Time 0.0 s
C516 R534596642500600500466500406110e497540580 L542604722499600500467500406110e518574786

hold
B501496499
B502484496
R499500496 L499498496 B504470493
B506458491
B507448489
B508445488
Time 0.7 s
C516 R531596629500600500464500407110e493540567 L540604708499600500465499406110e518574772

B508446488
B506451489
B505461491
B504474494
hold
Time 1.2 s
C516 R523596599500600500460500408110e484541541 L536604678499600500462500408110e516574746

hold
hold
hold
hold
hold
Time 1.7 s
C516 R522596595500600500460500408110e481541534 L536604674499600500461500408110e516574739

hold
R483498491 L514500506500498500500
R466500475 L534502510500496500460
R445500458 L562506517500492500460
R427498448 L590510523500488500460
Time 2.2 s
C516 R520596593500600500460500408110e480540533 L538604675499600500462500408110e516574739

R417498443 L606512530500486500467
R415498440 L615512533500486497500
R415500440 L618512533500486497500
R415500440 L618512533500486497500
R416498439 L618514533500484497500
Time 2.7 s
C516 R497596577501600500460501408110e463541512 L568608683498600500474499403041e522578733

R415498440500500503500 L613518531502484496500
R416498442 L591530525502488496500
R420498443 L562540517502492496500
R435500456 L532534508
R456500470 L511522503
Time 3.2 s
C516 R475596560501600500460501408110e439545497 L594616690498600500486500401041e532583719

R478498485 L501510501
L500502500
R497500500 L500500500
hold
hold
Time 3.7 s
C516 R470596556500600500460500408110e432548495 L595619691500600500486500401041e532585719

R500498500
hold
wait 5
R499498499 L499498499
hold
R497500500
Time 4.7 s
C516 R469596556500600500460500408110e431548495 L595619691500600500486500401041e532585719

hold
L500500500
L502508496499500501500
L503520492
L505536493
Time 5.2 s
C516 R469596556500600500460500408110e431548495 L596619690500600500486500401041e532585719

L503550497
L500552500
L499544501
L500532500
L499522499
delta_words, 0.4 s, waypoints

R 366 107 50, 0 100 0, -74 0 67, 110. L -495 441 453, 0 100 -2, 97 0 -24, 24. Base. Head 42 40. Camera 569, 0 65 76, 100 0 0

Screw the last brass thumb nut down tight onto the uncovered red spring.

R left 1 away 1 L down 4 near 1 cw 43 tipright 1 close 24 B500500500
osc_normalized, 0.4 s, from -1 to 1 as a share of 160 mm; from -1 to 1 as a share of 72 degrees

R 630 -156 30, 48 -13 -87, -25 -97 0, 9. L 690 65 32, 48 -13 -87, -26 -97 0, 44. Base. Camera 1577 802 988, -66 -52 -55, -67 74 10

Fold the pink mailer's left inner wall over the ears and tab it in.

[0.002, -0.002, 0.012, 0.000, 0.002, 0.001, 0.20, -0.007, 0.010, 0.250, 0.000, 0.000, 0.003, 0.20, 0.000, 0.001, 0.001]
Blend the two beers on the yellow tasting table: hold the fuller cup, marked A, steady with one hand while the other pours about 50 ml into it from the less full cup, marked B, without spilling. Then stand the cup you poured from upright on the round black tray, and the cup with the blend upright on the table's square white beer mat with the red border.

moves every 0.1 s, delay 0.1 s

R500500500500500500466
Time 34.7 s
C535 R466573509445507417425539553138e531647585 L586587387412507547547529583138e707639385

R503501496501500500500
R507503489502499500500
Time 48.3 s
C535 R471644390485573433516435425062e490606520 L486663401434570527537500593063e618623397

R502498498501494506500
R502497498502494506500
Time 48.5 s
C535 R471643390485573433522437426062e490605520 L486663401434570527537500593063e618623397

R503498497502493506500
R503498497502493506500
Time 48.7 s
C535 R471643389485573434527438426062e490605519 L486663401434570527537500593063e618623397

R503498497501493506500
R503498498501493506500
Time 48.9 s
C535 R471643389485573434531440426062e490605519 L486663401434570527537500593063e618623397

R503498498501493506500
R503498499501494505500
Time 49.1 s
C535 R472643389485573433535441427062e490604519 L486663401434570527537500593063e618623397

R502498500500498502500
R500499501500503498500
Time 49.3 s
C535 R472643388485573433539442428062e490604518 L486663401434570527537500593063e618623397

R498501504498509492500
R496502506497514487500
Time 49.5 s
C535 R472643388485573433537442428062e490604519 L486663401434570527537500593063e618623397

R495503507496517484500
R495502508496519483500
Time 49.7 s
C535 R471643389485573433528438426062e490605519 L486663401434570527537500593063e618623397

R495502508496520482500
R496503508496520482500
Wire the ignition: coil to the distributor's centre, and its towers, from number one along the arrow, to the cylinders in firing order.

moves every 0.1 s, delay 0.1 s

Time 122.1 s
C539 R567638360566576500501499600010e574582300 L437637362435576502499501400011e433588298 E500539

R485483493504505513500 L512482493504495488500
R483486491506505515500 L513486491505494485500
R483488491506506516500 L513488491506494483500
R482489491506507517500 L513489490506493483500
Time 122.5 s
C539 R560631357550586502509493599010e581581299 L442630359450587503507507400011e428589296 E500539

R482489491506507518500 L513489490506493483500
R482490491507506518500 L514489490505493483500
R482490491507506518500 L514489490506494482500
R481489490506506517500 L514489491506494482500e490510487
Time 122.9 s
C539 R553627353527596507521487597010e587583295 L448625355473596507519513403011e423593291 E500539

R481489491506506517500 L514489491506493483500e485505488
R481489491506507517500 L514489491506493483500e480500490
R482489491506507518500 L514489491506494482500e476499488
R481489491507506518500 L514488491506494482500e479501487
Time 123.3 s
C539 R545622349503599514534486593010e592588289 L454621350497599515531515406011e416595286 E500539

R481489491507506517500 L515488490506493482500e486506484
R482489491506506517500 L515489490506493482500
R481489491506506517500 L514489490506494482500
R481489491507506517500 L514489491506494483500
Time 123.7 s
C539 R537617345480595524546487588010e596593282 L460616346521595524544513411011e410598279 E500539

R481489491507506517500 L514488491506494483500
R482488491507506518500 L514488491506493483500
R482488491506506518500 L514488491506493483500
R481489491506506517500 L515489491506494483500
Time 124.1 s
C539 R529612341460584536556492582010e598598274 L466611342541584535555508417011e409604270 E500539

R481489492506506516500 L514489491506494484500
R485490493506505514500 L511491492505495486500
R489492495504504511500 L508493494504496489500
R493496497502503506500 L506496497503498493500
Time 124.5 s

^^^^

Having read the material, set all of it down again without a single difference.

Time 0.0 s
C516 R534596642500600500466500406110e497540580 L542604722499600500467500406110e518574786

hold
B501496499
B502484496
R499500496 L499498496 B504470493
B506458491
B507448489
B508445488
Time 0.7 s
C516 R531596629500600500464500407110e493540567 L540604708499600500465499406110e518574772

B508446488
B506451489
B505461491
B504474494
hold
Time 1.2 s
C516 R523596599500600500460500408110e484541541 L536604678499600500462500408110e516574746

hold
hold
hold
hold
hold
Time 1.7 s
C516 R522596595500600500460500408110e481541534 L536604674499600500461500408110e516574739

hold
R483498491 L514500506500498500500
R466500475 L534502510500496500460
R445500458 L562506517500492500460
R427498448 L590510523500488500460
Time 2.2 s
C516 R520596593500600500460500408110e480540533 L538604675499600500462500408110e516574739

R417498443 L606512530500486500467
R415498440 L615512533500486497500
R415500440 L618512533500486497500
R415500440 L618512533500486497500
R416498439 L618514533500484497500
Time 2.7 s
C516 R497596577501600500460501408110e463541512 L568608683498600500474499403041e522578733

R415498440500500503500 L613518531502484496500
R416498442 L591530525502488496500
R420498443 L562540517502492496500
R435500456 L532534508
R456500470 L511522503
Time 3.2 s
C516 R475596560501600500460501408110e439545497 L594616690498600500486500401041e532583719

R478498485 L501510501
L500502500
R497500500 L500500500
hold
hold
Time 3.7 s
C516 R470596556500600500460500408110e432548495 L595619691500600500486500401041e532585719

R500498500
hold
wait 5
R499498499 L499498499
hold
R497500500
Time 4.7 s
C516 R469596556500600500460500408110e431548495 L595619691500600500486500401041e532585719

hold
L500500500
L502508496499500501500
L503520492
L505536493
Time 5.2 s
C516 R469596556500600500460500408110e431548495 L596619690500600500486500401041e532585719

L503550497
L500552500
L499544501
L500532500
L499522499
delta_words, 0.4 s, waypoints

R 366 107 50, 0 100 0, -74 0 67, 110. L -495 441 453, 0 100 -2, 97 0 -24, 24. Base. Head 42 40. Camera 569, 0 65 76, 100 0 0

Screw the last brass thumb nut down tight onto the uncovered red spring.

R left 1 away 1 L down 4 near 1 cw 43 tipright 1 close 24 B500500500
osc_normalized, 0.4 s, from -1 to 1 as a share of 160 mm; from -1 to 1 as a share of 72 degrees

R 630 -156 30, 48 -13 -87, -25 -97 0, 9. L 690 65 32, 48 -13 -87, -26 -97 0, 44. Base. Camera 1577 802 988, -66 -52 -55, -67 74 10

Fold the pink mailer's left inner wall over the ears and tab it in.

[0.002, -0.002, 0.012, 0.000, 0.002, 0.001, 0.20, -0.007, 0.010, 0.250, 0.000, 0.000, 0.003, 0.20, 0.000, 0.001, 0.001]
Blend the two beers on the yellow tasting table: hold the fuller cup, marked A, steady with one hand while the other pours about 50 ml into it from the less full cup, marked B, without spilling. Then stand the cup you poured from upright on the round black tray, and the cup with the blend upright on the table's square white beer mat with the red border.

moves every 0.1 s, delay 0.1 s

R500500500500500500466
Time 34.7 s
C535 R466573509445507417425539553138e531647585 L586587387412507547547529583138e707639385

R503501496501500500500
R507503489502499500500
Time 48.3 s
C535 R471644390485573433516435425062e490606520 L486663401434570527537500593063e618623397

R502498498501494506500
R502497498502494506500
Time 48.5 s
C535 R471643390485573433522437426062e490605520 L486663401434570527537500593063e618623397

R503498497502493506500
R503498497502493506500
Time 48.7 s
C535 R471643389485573434527438426062e490605519 L486663401434570527537500593063e618623397

R503498497501493506500
R503498498501493506500
Time 48.9 s
C535 R471643389485573434531440426062e490605519 L486663401434570527537500593063e618623397

R503498498501493506500
R503498499501494505500
Time 49.1 s
C535 R472643389485573433535441427062e490604519 L486663401434570527537500593063e618623397

R502498500500498502500
R500499501500503498500
Time 49.3 s
C535 R472643388485573433539442428062e490604518 L486663401434570527537500593063e618623397

R498501504498509492500
R496502506497514487500
Time 49.5 s
C535 R472643388485573433537442428062e490604519 L486663401434570527537500593063e618623397

R495503507496517484500
R495502508496519483500
Time 49.7 s
C535 R471643389485573433528438426062e490605519 L486663401434570527537500593063e618623397

R495502508496520482500
R496503508496520482500
Wire the ignition: coil to the distributor's centre, and its towers, from number one along the arrow, to the cylinders in firing order.

moves every 0.1 s, delay 0.1 s

Time 122.1 s
C539 R567638360566576500501499600010e574582300 L437637362435576502499501400011e433588298 E500539

R485483493504505513500 L512482493504495488500
R483486491506505515500 L513486491505494485500
R483488491506506516500 L513488491506494483500
R482489491506507517500 L513489490506493483500
Time 122.5 s
C539 R560631357550586502509493599010e581581299 L442630359450587503507507400011e428589296 E500539

R482489491506507518500 L513489490506493483500
R482490491507506518500 L514489490505493483500
R482490491507506518500 L514489490506494482500
R481489490506506517500 L514489491506494482500e490510487
Time 122.9 s
C539 R553627353527596507521487597010e587583295 L448625355473596507519513403011e423593291 E500539

R481489491506506517500 L514489491506493483500e485505488
R481489491506507517500 L514489491506493483500e480500490
R482489491506507518500 L514489491506494482500e476499488
R481489491507506518500 L514488491506494482500e479501487
Time 123.3 s
C539 R545622349503599514534486593010e592588289 L454621350497599515531515406011e416595286 E500539

R481489491507506517500 L515488490506493482500e486506484
R482489491506506517500 L515489490506493482500
R481489491506506517500 L514489490506494482500
R481489491507506517500 L514489491506494483500
Time 123.7 s
C539 R537617345480595524546487588010e596593282 L460616346521595524544513411011e410598279 E500539

R481489491507506517500 L514488491506494483500
R482488491507506518500 L514488491506493483500
R482488491506506518500 L514488491506493483500
R481489491506506517500 L515489491506494483500
Time 124.1 s
C539 R529612341460584536556492582010e598598274 L466611342541584535555508417011e409604270 E500539

R481489492506506516500 L514489491506494484500
R485490493506505514500 L511491492505495486500
R489492495504504511500 L508493494504496489500
R493496497502503506500 L506496497503498493500
Time 124.5 s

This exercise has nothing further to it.